Tending livestock, knowing how to grow food in all conditions, repairing equipment and other “headaches” they refer to are actually skills.

No, real freedom comes also from having everything you need and the confidence that you’ll continue to have it. And what a modern homesteader needs is:

  • the skills and resources to feed and care for her family,
  • access to a dependable source of clean water,
  • secure shelter in a lower population density area,
  • the ability to protect her family and possessions, and
  • the ability to earn a self-sufficient income to enjoy selected modern luxuries.

It doesn’t require 50 acres of land to achieve this. There are plenty of people micro-homesteading on less than an acre, or urban homesteading in apartments. They’re growing, hunting, and storing food, planting gardens, and practicing critical self-reliant skills. Day by day they’re becoming more self-sufficient. As a result, they’re one step closer to real freedom each day.

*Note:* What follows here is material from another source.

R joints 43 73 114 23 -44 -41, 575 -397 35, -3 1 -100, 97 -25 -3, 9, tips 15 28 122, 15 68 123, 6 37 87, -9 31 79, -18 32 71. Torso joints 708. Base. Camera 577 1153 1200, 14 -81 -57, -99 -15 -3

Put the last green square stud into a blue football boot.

Modern homesteading comes at a cost

We each face choices in life.

We fail to notice the small choices we make each day. But over time they layer upon one another, forming the mountain of our lives.

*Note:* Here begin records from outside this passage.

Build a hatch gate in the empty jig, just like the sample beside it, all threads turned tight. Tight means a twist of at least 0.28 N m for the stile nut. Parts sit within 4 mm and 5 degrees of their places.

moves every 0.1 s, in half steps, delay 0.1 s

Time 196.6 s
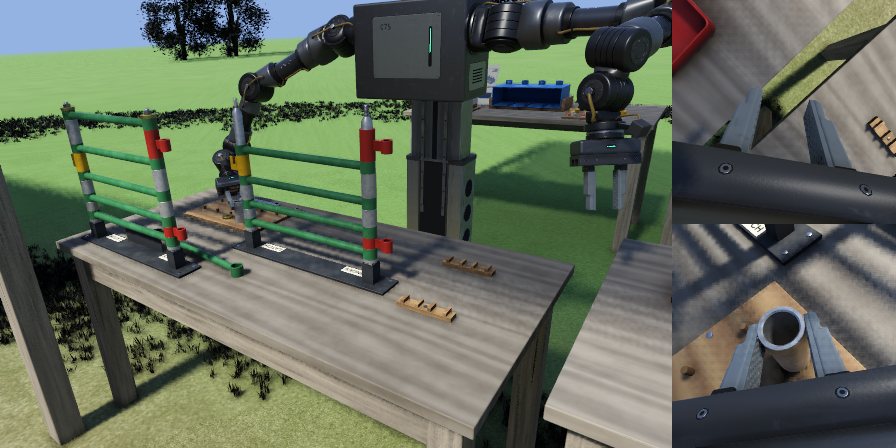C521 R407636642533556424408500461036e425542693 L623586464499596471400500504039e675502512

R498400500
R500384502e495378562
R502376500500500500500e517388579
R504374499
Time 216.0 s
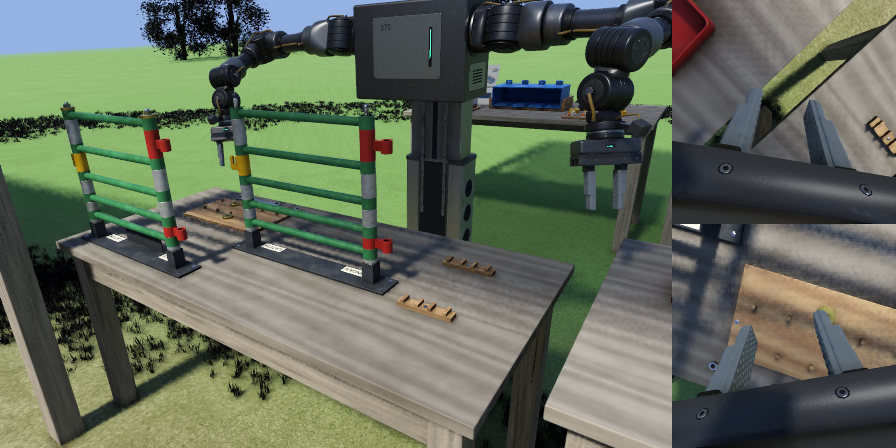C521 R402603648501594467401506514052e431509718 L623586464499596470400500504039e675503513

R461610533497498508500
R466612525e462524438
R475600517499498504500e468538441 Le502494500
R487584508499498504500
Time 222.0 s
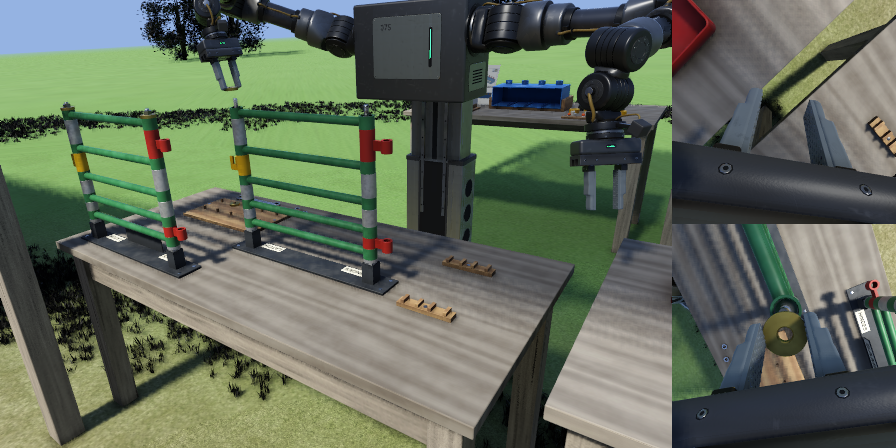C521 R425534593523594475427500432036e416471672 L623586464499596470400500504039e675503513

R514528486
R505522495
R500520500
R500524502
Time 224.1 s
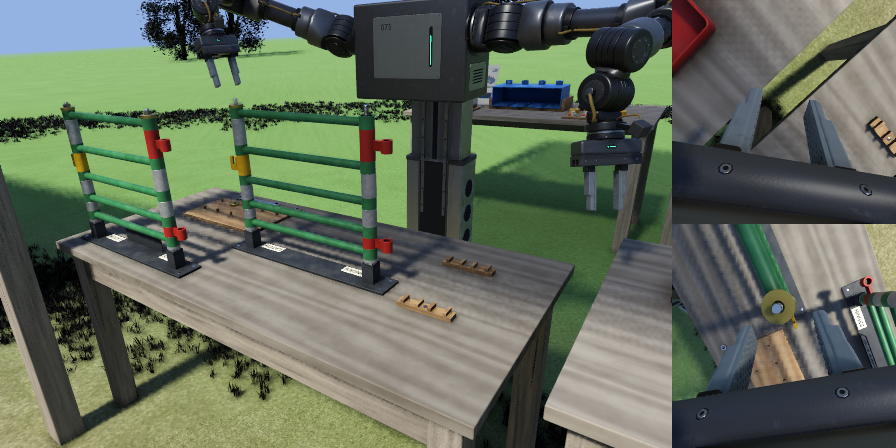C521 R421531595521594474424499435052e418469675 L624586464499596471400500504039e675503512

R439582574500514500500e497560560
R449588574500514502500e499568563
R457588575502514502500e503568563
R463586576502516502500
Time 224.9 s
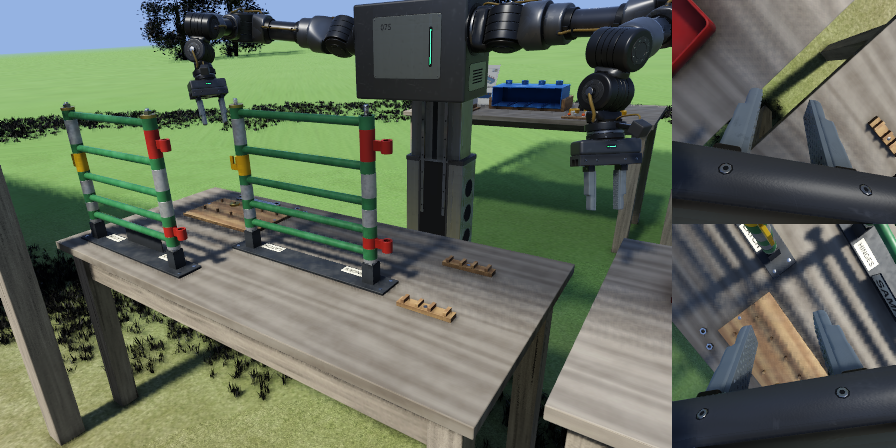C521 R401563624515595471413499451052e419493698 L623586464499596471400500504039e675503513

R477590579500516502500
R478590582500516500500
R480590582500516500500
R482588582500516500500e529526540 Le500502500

Many folks work long hours and make eye-popping incomes, but sacrifice family time in exchange for wealth. Some people buy a new car every two or three years. Others desire the latest iDevice as soon as it comes out, or exotic travel.

I’m guilty of having once had some of those values. But ever since we committed ourselves to modern homesteading, we sacrifice all of those things in exchange for freedom.

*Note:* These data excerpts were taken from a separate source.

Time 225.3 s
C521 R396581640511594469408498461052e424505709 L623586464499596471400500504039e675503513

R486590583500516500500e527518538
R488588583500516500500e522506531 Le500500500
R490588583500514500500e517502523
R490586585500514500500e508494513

We get many of our clothes from Goodwill. My “new” truck has 273,000 miles on it.

We haven’t purchased meat from a grocery store in over a decade. We know how to raise it for free since cows produce calves for free and they only require grass to eat, which is also free. And there are plenty of deer in the woods.

Then again, we don’t wash our clothes in the creek. We use a washing machine, just like you. One that costs money, sometimes needs repairs, and uses electricity.

We focus on earning enough money to meet our needs, but no more. Occasionally I’m asked to speak at an event. I always politely decline since it would take me away from the homestead and my family. I only desire to work from home, mainly writing and doing my best to inspire others to muster the courage to pursue a more self-sufficient lifestyle.

The point I’m trying to make is that, to me, modern homesteading equals freedom AND security. As a modern homesteader, my passion is working closely with my family to produce our own food, medicines, and supplies while living in harmony with nature. Self-sufficient homesteading afford that lifestyle better than any “career” could ever hope to.

To a certain extent, we each have the opportunity to make choices that either take us a step closer toward modern self-sufficiency or further away.

Too often, people see it as being too big a leap to jump from their life to that of a modern homesteader. It’s not important to make a big leap. It’s important to start walking and take a series of small steps.

How?

Well, even (especially) if you’re stuck in the city, you can take steps toward self-sufficiency. Can some food. Plant some herbs. Take a butchering class. Learn to cook from scratch. Buy a soap-making kit or cheese-making kit and practice in your kitchen. Participate in (or start) a community garden.

What I’d like to see is for more people to take a step, even if just a baby step, toward this life. Because the freedom and security afforded by modern homesteading is blissful.